A physical-based approach for modeling cycle-to-cycle variations within a zero-dimensional/one-dimensional simulation environment

Abstract

In the spark-ignition engine development and optimization process, the cyclic variability of combustion is an essential and current issue. Cycle-to-cycle variations are extensively investigated by means of quasi-dimensional (zero-dimensional/one-dimensional) simulation modeling. To date, these model approaches have been limited either because they neglected particularly significant physical causes and factors influencing cyclic combustion variations or because of their solely empirical combustion modeling basis. However, in order to ensure the high validity of simulation results, quasi-dimensional model approaches have to accurately describe the physical background of engine combustion. Therefore, a new cyclic combustion variation model is introduced in this study. This cycle-to-cycle variation model is based on previously developed, highly sophisticated physical turbulence, ignition and combustion models, thus for the first time enabling the physical description of cycle-to-cycle variation. The model integrates the most significant physical causes of combustion variations and the factors which influence them, obtained from a literature study.
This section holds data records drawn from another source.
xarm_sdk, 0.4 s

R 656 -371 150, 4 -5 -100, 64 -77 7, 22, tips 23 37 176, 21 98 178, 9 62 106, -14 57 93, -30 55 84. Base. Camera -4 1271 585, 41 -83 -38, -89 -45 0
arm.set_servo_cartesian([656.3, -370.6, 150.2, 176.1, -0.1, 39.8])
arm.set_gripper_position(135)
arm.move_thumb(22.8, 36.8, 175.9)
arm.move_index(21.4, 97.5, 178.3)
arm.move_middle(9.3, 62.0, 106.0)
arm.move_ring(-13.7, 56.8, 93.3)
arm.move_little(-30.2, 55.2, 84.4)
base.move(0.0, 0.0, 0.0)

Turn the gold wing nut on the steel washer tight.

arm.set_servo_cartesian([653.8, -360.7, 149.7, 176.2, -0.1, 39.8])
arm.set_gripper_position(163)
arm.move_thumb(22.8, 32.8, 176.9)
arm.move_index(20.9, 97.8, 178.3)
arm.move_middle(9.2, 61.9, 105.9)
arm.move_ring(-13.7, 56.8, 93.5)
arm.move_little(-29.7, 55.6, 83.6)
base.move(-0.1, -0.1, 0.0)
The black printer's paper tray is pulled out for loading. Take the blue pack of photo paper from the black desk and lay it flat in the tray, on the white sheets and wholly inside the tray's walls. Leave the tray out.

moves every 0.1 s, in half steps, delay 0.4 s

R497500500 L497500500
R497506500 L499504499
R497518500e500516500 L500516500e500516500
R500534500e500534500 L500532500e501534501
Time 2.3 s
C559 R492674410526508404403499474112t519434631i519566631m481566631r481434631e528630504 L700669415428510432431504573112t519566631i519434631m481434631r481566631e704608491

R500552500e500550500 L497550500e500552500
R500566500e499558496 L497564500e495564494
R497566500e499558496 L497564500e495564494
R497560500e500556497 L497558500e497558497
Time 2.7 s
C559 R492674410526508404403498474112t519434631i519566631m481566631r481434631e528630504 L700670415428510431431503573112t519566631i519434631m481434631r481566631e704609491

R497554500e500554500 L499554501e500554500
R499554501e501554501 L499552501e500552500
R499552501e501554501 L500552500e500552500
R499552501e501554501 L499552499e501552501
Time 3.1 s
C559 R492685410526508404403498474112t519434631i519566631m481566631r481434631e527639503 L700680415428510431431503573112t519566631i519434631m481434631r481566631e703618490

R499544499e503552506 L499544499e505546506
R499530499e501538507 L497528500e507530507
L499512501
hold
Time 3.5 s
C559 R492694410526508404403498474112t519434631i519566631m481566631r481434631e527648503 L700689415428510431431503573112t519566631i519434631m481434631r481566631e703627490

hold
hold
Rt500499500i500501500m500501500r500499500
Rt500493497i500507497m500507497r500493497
Hence, the derived cycle-to-cycle variation model can physically react to changes in engine parameters such as the engine speed, load, spark timing, valve lift and timing as well as the air–fuel equivalence ratio [Formula: see text]. For validation, the new cycle-to-cycle variation model is compared to a state-of-the-art cycle-to-cycle variation model and analyzed by means of engines with different combustion processes. This new cycle-to-cycle variation model uniquely features the physical background of the underlying combustion model and the integration of more influencing factors than in previous approaches. Another unique feature is its basis on extensive experimental data, gained by changing various engine parameters for homogeneous charge spark-ignition engines with different combustion/engine concepts. These include engines with high turbulence generation or a long expansion stroke via crank and valve train.